Another version comes from the proposed road construction of the highway to Richardson Highway. In the 1940s and 1950s, another highway, the Tok Cut-Off was constructed and connected Tok with the Richardson Highway at Glennallen. It was a "cut-off" because it allowed motor travelers from the lower United States to travel to Valdez and Anchorage in south-central Alaska without going further north to Delta Junction and then traveling south on the Richardson Highway. When originally being surveyed from the air, the map marking showed the "T" intersection, and the letters "OK" to confirm the location was suitable.

==Education==
Tok is part of the Alaska Gateway School District. Tok School, a K-12 campus, currently serves approximately 200 community students.
There is also a small University of Alaska office that provides distance and even some local classes for the small community.

==Health care==
Residents are primarily served by the Tok Clinic and EMS. Roads connect Tok to both Fairbanks and Anchorage (Alaska's two most populous cities), but the drive is approximately 3 hours 40 minutes or 6 hours 30 minutes, respectively. Therefore, once patients with serious medical conditions are stabilized, they are often airlifted to a hospital/medical center in Fairbanks (an approximately 1 hour 30 minute flight) if further treatment is needed.

==Economy==
The most common occupations in Tok are in the construction, healthcare, and accommodation industries. The unemployment rate is 8%. Tok's economy is supported largely by tourism.

==Protected areas==
There are a number of state parks in the vicinity of Tok.

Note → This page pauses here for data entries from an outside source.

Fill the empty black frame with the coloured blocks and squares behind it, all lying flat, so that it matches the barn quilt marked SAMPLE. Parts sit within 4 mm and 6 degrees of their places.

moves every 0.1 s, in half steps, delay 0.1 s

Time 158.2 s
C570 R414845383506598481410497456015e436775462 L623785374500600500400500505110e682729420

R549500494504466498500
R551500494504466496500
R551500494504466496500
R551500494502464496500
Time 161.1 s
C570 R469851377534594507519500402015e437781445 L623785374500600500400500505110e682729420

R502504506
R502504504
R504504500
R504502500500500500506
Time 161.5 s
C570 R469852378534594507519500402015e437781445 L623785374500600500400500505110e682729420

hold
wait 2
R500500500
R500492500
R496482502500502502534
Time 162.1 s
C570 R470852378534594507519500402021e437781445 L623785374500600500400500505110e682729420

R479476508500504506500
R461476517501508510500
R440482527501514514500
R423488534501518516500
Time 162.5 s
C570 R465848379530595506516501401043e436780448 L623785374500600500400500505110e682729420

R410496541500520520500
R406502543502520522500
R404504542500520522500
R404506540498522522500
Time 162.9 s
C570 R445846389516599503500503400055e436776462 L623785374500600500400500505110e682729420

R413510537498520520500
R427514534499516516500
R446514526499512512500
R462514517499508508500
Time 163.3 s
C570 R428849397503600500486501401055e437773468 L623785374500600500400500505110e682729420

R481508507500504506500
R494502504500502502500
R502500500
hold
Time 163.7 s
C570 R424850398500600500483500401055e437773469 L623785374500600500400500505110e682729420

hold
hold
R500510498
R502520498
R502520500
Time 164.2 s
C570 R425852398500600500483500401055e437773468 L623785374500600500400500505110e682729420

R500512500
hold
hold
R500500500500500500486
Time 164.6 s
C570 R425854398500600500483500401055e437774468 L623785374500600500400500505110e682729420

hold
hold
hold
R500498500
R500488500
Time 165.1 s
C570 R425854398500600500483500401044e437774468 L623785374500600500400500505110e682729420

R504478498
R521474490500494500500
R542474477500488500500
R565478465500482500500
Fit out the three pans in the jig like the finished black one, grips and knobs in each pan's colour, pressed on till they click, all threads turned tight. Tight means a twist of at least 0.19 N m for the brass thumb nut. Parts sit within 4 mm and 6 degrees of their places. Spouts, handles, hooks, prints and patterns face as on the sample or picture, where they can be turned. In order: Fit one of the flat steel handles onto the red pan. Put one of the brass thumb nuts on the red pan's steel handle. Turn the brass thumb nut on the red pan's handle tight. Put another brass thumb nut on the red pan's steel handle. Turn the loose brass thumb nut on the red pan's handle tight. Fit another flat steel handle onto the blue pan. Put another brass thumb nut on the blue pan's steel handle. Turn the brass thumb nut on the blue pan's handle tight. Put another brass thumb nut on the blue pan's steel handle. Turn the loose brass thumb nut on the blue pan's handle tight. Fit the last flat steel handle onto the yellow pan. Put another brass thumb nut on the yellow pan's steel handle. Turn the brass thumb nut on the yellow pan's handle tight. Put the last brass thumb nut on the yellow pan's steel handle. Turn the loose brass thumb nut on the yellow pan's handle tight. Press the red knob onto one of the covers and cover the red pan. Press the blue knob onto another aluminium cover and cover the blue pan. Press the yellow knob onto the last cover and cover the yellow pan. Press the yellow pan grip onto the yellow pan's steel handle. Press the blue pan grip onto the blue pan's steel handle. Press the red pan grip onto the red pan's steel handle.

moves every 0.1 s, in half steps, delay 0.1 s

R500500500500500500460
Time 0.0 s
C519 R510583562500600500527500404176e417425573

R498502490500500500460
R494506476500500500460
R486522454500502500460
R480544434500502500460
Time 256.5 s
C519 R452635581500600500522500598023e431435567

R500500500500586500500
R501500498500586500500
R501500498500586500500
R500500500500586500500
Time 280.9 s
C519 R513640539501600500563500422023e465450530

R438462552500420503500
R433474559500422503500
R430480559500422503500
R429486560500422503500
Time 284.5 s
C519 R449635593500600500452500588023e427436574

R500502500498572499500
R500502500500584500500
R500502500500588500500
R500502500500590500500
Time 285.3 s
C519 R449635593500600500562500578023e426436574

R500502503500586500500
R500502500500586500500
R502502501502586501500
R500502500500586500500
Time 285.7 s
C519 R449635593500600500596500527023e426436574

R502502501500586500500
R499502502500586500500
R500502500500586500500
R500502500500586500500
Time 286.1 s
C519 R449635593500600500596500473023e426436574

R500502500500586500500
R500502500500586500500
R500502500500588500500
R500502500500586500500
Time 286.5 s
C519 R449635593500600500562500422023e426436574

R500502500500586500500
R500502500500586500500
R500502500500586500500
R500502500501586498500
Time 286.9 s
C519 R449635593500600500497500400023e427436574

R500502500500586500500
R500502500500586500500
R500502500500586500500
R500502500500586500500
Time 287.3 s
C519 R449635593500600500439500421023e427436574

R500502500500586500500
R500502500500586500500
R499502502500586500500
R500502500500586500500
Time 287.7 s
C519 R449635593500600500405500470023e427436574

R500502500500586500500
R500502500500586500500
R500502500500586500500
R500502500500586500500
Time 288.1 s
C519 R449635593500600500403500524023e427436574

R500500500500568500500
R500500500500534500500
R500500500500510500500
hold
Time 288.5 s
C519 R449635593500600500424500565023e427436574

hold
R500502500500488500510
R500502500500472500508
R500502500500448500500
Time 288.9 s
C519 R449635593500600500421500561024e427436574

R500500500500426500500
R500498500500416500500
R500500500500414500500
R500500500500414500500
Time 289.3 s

The Tok River State Recreation Site is a small, 9 acre park, 4.5 miles east of Tok; it has a small campground, trails, and river access for small boats. The area directly across the river from the park is part of the burned-over area still recovering from the 1990 wildfire.

The Eagle Trail State Recreation Site is a 280 acres park, about 15 miles south of Tok, on the Tok Cutoff. The park has a campground and picnic areas, hiking trails, access to the historic Valdez-Eagle Trail and the high country of the Alaska Range.

The Moon Lake State Recreation Site is a small, 22 acre park off the Alaska Highway, 15 miles northwest of Tok. It has a small campground, beach, boat launch for smaller boats, and is an active landing spot for floatplanes.